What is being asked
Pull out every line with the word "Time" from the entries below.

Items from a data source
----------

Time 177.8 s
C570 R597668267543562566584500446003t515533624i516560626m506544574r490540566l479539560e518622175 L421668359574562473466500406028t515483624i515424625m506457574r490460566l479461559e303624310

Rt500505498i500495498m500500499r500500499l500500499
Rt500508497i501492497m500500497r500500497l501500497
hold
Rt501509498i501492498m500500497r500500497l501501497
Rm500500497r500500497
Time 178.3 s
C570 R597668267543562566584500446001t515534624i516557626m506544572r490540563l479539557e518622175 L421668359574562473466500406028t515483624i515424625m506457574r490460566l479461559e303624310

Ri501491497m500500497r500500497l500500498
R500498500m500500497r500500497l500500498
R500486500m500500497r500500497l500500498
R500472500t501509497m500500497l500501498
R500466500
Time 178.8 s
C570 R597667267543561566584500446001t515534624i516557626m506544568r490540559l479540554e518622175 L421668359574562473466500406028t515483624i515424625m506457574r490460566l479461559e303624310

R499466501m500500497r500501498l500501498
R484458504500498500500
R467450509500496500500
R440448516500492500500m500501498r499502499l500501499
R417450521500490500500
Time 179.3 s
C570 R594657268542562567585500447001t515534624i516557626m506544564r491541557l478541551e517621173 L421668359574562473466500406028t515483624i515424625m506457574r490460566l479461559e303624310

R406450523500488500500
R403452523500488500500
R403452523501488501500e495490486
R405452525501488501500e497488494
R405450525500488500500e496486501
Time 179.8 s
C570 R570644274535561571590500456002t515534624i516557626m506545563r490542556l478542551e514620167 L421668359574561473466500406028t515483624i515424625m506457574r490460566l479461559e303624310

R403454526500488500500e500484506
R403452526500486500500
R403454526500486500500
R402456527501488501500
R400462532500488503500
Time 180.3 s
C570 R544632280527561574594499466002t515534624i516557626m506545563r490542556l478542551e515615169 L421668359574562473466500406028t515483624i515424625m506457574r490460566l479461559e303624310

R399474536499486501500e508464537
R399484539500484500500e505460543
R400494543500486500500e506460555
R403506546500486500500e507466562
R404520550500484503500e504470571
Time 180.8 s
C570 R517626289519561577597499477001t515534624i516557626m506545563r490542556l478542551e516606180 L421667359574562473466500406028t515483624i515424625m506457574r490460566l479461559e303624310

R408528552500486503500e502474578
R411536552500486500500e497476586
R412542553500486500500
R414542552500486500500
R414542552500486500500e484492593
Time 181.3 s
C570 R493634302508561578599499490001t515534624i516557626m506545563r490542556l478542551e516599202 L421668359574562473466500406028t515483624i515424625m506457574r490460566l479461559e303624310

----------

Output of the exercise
Time 177.8 s
Time 178.3 s
Time 178.8 s
Time 179.3 s
Time 179.8 s
Time 180.3 s
Time 180.8 s
Time 181.3 s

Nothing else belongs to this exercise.